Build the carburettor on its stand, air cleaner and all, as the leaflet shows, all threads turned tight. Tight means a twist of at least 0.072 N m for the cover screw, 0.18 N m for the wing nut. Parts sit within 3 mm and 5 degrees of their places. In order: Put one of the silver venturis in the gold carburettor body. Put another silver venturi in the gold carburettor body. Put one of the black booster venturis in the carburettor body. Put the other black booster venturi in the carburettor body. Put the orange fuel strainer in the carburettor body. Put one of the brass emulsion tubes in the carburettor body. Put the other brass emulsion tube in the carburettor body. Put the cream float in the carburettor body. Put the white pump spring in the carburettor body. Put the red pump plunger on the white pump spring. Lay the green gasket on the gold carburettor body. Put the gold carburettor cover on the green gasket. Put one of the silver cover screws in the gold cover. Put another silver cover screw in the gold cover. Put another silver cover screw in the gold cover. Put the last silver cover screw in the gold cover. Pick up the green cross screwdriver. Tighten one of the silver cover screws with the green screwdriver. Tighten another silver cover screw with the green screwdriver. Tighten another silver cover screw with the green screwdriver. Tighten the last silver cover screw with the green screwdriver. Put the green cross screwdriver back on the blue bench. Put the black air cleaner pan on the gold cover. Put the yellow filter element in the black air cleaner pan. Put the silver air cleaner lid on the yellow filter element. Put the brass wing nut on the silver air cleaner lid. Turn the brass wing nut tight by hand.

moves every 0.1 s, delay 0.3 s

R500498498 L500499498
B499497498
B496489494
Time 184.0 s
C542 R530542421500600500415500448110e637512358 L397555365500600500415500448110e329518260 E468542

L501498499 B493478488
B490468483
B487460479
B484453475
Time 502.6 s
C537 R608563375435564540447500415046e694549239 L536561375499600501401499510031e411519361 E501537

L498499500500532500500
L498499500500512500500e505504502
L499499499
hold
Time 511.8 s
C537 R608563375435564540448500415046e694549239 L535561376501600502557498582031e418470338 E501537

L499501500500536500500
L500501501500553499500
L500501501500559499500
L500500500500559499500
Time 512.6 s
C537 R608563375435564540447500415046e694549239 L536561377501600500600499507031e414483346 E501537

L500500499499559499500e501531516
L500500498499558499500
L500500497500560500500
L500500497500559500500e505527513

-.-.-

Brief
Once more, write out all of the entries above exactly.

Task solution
Build the carburettor on its stand, air cleaner and all, as the leaflet shows, all threads turned tight. Tight means a twist of at least 0.072 N m for the cover screw, 0.18 N m for the wing nut. Parts sit within 3 mm and 5 degrees of their places. In order: Put one of the silver venturis in the gold carburettor body. Put another silver venturi in the gold carburettor body. Put one of the black booster venturis in the carburettor body. Put the other black booster venturi in the carburettor body. Put the orange fuel strainer in the carburettor body. Put one of the brass emulsion tubes in the carburettor body. Put the other brass emulsion tube in the carburettor body. Put the cream float in the carburettor body. Put the white pump spring in the carburettor body. Put the red pump plunger on the white pump spring. Lay the green gasket on the gold carburettor body. Put the gold carburettor cover on the green gasket. Put one of the silver cover screws in the gold cover. Put another silver cover screw in the gold cover. Put another silver cover screw in the gold cover. Put the last silver cover screw in the gold cover. Pick up the green cross screwdriver. Tighten one of the silver cover screws with the green screwdriver. Tighten another silver cover screw with the green screwdriver. Tighten another silver cover screw with the green screwdriver. Tighten the last silver cover screw with the green screwdriver. Put the green cross screwdriver back on the blue bench. Put the black air cleaner pan on the gold cover. Put the yellow filter element in the black air cleaner pan. Put the silver air cleaner lid on the yellow filter element. Put the brass wing nut on the silver air cleaner lid. Turn the brass wing nut tight by hand.

moves every 0.1 s, delay 0.3 s

R500498498 L500499498
B499497498
B496489494
Time 184.0 s
C542 R530542421500600500415500448110e637512358 L397555365500600500415500448110e329518260 E468542

L501498499 B493478488
B490468483
B487460479
B484453475
Time 502.6 s
C537 R608563375435564540447500415046e694549239 L536561375499600501401499510031e411519361 E501537

L498499500500532500500
L498499500500512500500e505504502
L499499499
hold
Time 511.8 s
C537 R608563375435564540448500415046e694549239 L535561376501600502557498582031e418470338 E501537

L499501500500536500500
L500501501500553499500
L500501501500559499500
L500500500500559499500
Time 512.6 s
C537 R608563375435564540447500415046e694549239 L536561377501600500600499507031e414483346 E501537

L500500499499559499500e501531516
L500500498499558499500
L500500497500560500500
L500500497500559500500e505527513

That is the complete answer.